Divvy is a platform that helps businesses manage payments and subscriptions, build strategic budgets, and eliminate expense reports.

In early May 2021, Bill.com acquired corporate expense management software developer Divvy. The deal is valued at $ 2.5 billion.

In 2015, Blake Murray ran 6 establishments in the Pizza Studio chain. He was constantly annoyed by the accumulated reports from employees, which made it difficult to track expenses.

So he came up with an idea for a startup: a financial technology that would help small businesses manage their accounts.

Most small businesses are not qualified for corporate cards, and large employers are reluctant to issue credit cards for employees. Therefore, many Americans use personal money for business expenses, which can lead to unnecessary spending for the company and complicate control over financial transactions.

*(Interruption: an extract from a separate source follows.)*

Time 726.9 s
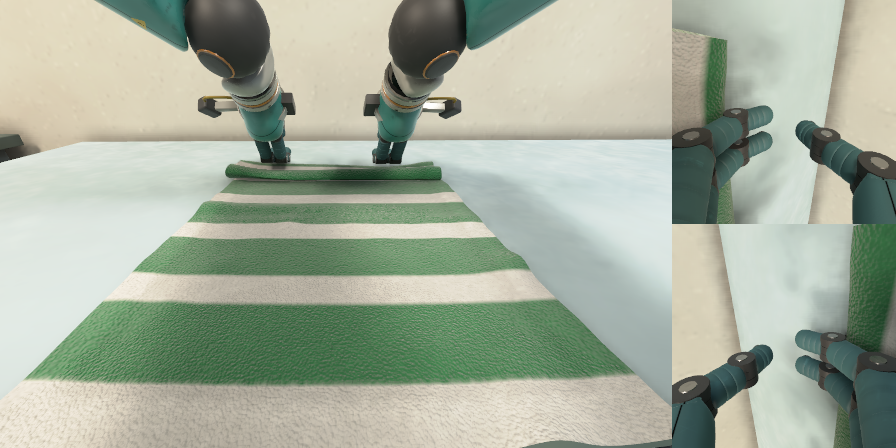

Divvy solves the problem with the following features.

Control of spending. Each employee can get a credit card with a limit for business expenses. The financier can determine the budget of the project in advance, and then divide it among the employees. Such a scheme makes it impossible to exceed the limit - for this you need to get permission from the manager.

Track expenses. The program with a convenient and intuitive interface allows you to track your expenses in real time. This eliminates the need to check old receipts.

Both individuals and legal entities can become a Divvy user.

The platform is completely free for companies and their employees. This sets the startup apart from competitors like Concur and Expensify, which charge based on user count or on a monthly basis. The company makes money by taking part of the funds from the purchase.

In total, Divvy raised $ 417.5 million in investments. New Enterprise Associates, Insight Venture Partners, NEA, Pelion Ventures, PayPal Ventures, Album VC, Hanaco, Whale Rock, Schonfeld and others have invested in the startup.